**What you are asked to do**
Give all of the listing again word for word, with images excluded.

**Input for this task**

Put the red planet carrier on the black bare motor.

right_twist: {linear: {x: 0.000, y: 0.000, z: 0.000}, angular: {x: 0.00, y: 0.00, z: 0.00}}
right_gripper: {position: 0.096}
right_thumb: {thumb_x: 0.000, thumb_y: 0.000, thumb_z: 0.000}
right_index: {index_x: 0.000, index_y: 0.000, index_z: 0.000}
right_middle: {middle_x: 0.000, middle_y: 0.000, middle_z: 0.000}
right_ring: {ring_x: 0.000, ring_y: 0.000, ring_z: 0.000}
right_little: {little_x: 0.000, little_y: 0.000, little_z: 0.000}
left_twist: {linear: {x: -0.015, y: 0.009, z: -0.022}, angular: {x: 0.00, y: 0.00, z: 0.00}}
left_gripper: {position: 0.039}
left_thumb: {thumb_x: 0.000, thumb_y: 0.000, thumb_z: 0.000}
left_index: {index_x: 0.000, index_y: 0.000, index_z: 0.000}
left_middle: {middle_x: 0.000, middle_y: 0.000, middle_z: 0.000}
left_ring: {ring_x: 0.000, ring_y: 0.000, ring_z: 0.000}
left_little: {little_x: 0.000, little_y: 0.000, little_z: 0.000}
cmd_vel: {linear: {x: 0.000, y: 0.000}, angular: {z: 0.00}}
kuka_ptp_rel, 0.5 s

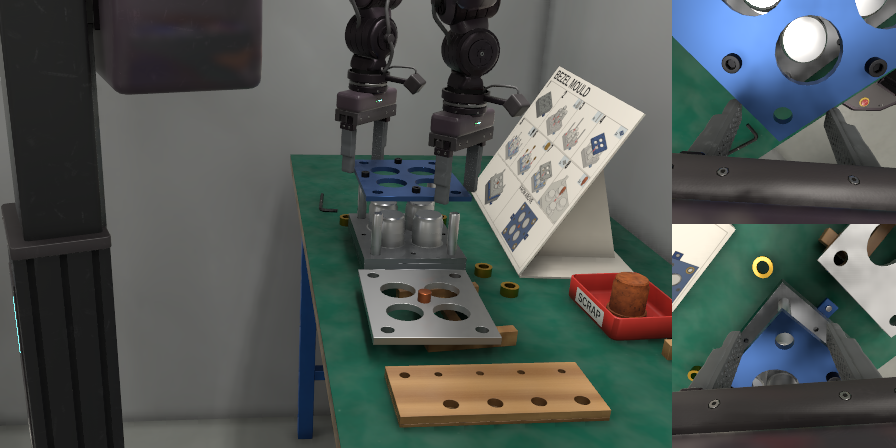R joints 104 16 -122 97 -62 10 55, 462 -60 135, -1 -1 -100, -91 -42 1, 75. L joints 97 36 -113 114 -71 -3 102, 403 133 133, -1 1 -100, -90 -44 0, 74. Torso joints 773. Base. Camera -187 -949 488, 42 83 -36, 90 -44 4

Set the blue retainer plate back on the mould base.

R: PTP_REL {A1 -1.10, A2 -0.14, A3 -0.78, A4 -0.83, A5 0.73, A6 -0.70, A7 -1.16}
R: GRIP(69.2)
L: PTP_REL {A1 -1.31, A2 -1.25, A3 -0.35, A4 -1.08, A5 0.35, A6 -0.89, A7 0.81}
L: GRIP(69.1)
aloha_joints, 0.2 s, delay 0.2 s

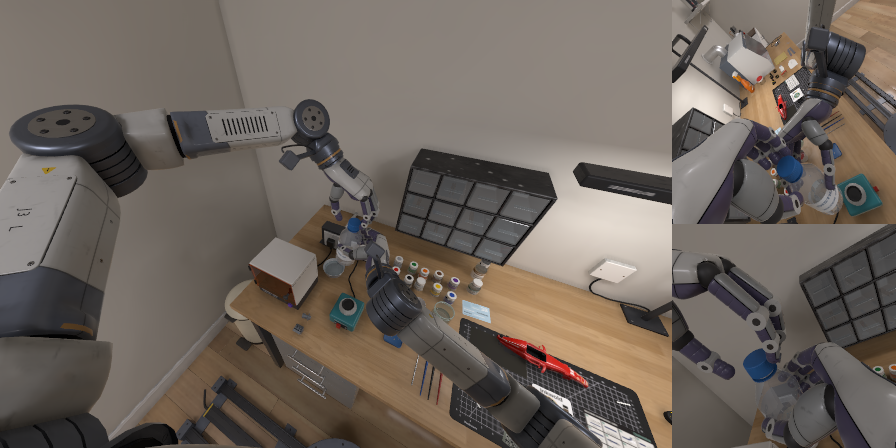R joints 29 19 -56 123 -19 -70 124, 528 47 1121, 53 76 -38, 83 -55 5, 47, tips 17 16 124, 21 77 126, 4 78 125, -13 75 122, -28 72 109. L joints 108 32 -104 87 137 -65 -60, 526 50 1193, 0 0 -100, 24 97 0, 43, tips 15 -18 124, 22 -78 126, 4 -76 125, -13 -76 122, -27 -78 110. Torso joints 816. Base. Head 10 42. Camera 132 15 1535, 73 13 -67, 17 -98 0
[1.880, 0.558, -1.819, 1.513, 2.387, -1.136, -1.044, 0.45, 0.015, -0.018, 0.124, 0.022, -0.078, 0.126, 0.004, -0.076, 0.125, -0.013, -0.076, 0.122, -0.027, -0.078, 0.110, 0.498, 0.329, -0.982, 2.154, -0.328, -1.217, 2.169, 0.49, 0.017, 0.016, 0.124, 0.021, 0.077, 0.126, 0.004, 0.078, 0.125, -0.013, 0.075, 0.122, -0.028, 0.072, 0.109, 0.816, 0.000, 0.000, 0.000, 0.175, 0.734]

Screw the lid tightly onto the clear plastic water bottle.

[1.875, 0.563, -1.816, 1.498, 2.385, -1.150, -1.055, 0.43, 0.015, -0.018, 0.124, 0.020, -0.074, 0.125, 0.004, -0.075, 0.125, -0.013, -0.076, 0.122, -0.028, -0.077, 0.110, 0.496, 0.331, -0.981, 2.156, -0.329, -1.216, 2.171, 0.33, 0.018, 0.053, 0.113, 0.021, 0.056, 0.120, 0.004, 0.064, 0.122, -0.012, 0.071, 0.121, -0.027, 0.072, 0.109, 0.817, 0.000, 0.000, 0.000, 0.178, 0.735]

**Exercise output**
Put the red planet carrier on the black bare motor.

right_twist: {linear: {x: 0.000, y: 0.000, z: 0.000}, angular: {x: 0.00, y: 0.00, z: 0.00}}
right_gripper: {position: 0.096}
right_thumb: {thumb_x: 0.000, thumb_y: 0.000, thumb_z: 0.000}
right_index: {index_x: 0.000, index_y: 0.000, index_z: 0.000}
right_middle: {middle_x: 0.000, middle_y: 0.000, middle_z: 0.000}
right_ring: {ring_x: 0.000, ring_y: 0.000, ring_z: 0.000}
right_little: {little_x: 0.000, little_y: 0.000, little_z: 0.000}
left_twist: {linear: {x: -0.015, y: 0.009, z: -0.022}, angular: {x: 0.00, y: 0.00, z: 0.00}}
left_gripper: {position: 0.039}
left_thumb: {thumb_x: 0.000, thumb_y: 0.000, thumb_z: 0.000}
left_index: {index_x: 0.000, index_y: 0.000, index_z: 0.000}
left_middle: {middle_x: 0.000, middle_y: 0.000, middle_z: 0.000}
left_ring: {ring_x: 0.000, ring_y: 0.000, ring_z: 0.000}
left_little: {little_x: 0.000, little_y: 0.000, little_z: 0.000}
cmd_vel: {linear: {x: 0.000, y: 0.000}, angular: {z: 0.00}}
kuka_ptp_rel, 0.5 s

R joints 104 16 -122 97 -62 10 55, 462 -60 135, -1 -1 -100, -91 -42 1, 75. L joints 97 36 -113 114 -71 -3 102, 403 133 133, -1 1 -100, -90 -44 0, 74. Torso joints 773. Base. Camera -187 -949 488, 42 83 -36, 90 -44 4

Set the blue retainer plate back on the mould base.

R: PTP_REL {A1 -1.10, A2 -0.14, A3 -0.78, A4 -0.83, A5 0.73, A6 -0.70, A7 -1.16}
R: GRIP(69.2)
L: PTP_REL {A1 -1.31, A2 -1.25, A3 -0.35, A4 -1.08, A5 0.35, A6 -0.89, A7 0.81}
L: GRIP(69.1)
aloha_joints, 0.2 s, delay 0.2 s

R joints 29 19 -56 123 -19 -70 124, 528 47 1121, 53 76 -38, 83 -55 5, 47, tips 17 16 124, 21 77 126, 4 78 125, -13 75 122, -28 72 109. L joints 108 32 -104 87 137 -65 -60, 526 50 1193, 0 0 -100, 24 97 0, 43, tips 15 -18 124, 22 -78 126, 4 -76 125, -13 -76 122, -27 -78 110. Torso joints 816. Base. Head 10 42. Camera 132 15 1535, 73 13 -67, 17 -98 0
[1.880, 0.558, -1.819, 1.513, 2.387, -1.136, -1.044, 0.45, 0.015, -0.018, 0.124, 0.022, -0.078, 0.126, 0.004, -0.076, 0.125, -0.013, -0.076, 0.122, -0.027, -0.078, 0.110, 0.498, 0.329, -0.982, 2.154, -0.328, -1.217, 2.169, 0.49, 0.017, 0.016, 0.124, 0.021, 0.077, 0.126, 0.004, 0.078, 0.125, -0.013, 0.075, 0.122, -0.028, 0.072, 0.109, 0.816, 0.000, 0.000, 0.000, 0.175, 0.734]

Screw the lid tightly onto the clear plastic water bottle.

[1.875, 0.563, -1.816, 1.498, 2.385, -1.150, -1.055, 0.43, 0.015, -0.018, 0.124, 0.020, -0.074, 0.125, 0.004, -0.075, 0.125, -0.013, -0.076, 0.122, -0.028, -0.077, 0.110, 0.496, 0.331, -0.981, 2.156, -0.329, -1.216, 2.171, 0.33, 0.018, 0.053, 0.113, 0.021, 0.056, 0.120, 0.004, 0.064, 0.122, -0.012, 0.071, 0.121, -0.027, 0.072, 0.109, 0.817, 0.000, 0.000, 0.000, 0.178, 0.735]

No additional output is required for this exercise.